Prime Minister Narendra Modi’s announcement on Tuesday evening that India will be demonetising Rs 500 and Rs 1,000 notes from midnight, in an effort to combat corruption and black money, sent citizens around the nation scurrying to ATM kiosks. Some wanted to deposit as much cash as they could before the deadline, while others were desperate to withdraw notes of smaller denominations.
In the Bandra suburb of Mumbai, a businessman walked into an ATM kiosk carrying a black plastic bag with Rs 25,000 in cash.
“I was supposed to deposit this money in my friend’s account whose relative is in hospital,” he said, requesting anonymity. “Somebody phoned [and told] me that the government is banning Rs 500 and Rs 1,000 notes, so I thought I try deposit it.”
He added: “We are small people. I don’t want to get close to any black money talk.”
Shruti Iyer, a student in Mumbai, rushed to an ATM kiosk with two friends, but could not find Rs 100 banknotes. “We all had some Rs 500 notes with us,” said Iyer. “We will walk to some other ATM and try getting Rs 100 notes. If I don’t get them, I won’t be able to venture out.”
Other people had similar anxieties.
Wahid Quereshi, shop salesman
Wahid Quereshi went to an ATM kiosk of Union Bank in Bandra West to withdraw Rs 100 notes.

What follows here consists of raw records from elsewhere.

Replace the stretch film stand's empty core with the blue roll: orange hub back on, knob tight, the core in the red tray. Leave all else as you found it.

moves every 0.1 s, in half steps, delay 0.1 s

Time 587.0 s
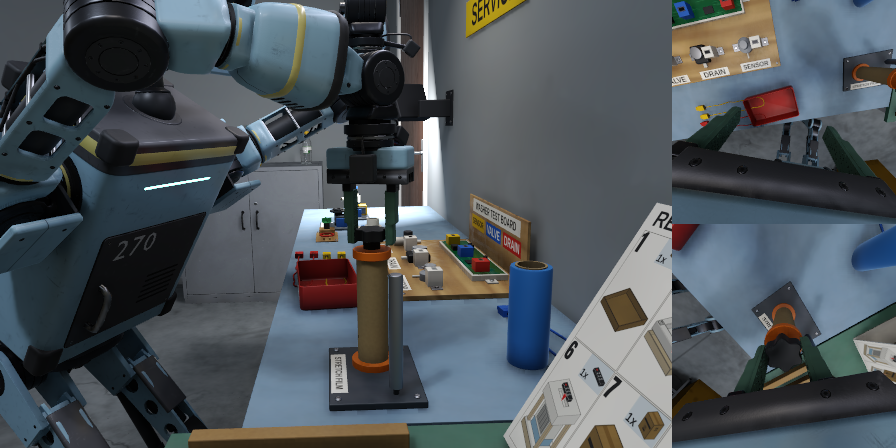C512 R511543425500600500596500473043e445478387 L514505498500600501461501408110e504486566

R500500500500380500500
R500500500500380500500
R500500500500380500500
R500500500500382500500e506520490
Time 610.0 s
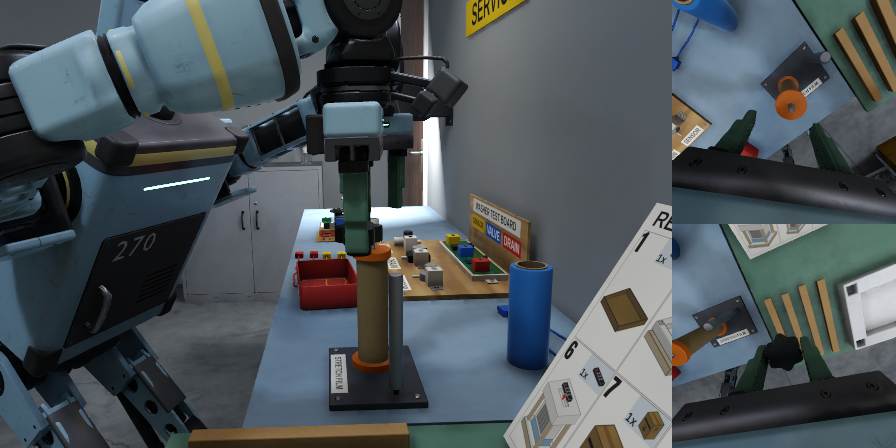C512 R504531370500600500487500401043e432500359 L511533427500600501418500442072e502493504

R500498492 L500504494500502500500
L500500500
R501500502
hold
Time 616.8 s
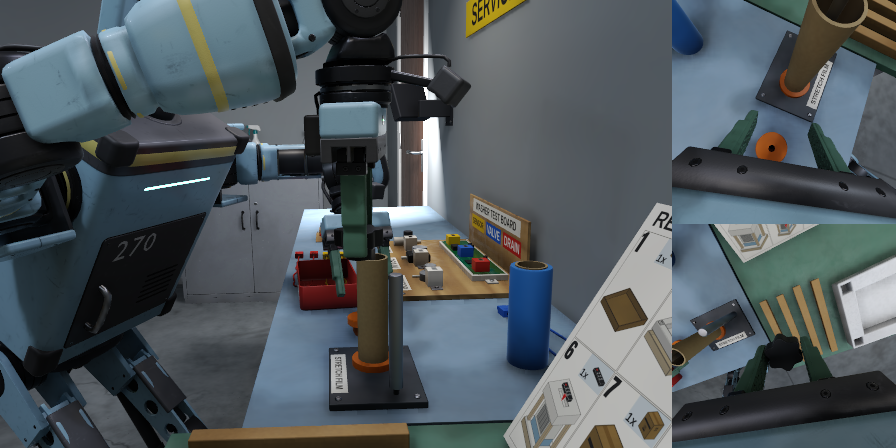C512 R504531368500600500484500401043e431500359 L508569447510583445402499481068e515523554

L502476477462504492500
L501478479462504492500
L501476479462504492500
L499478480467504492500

“The minute I heard the announcement I went to the ATM since I didn’t want to be left without cash. I punched in Rs 400 and did five transactions to get Rs 100 notes.”
Rameez Shaikh, student
Rameez Shaikh was shopping with his friends in Bandra went the news broke.
“We were shopping and suddenly the shopkeeper told us that he won’t accept Rs 500 notes. I wanted to withdraw Rs 1,000 but then I got another Rs 500 note.”
Dilshad Shaikh, housewife
Dilshad Shaikh needed cash for the treatment of her 16-year-old daughter, who is sick with dengue. She visited three ATMs in Bandra.
“At all the ATMs, I was able to withdraw only Rs 500 notes. My daughter is down with dengue and we may require some cash if she needs to be admitted [in hospital].”
Vishal Thadani, sales executive
Vishal Thadani deposited Rs 15,000 in an ATM kiosk in Bandra.
“I had just withdrawn a part of my salary for my daily expenses a few days ago. I wanted to deposit this money to make sure it’s not useless.”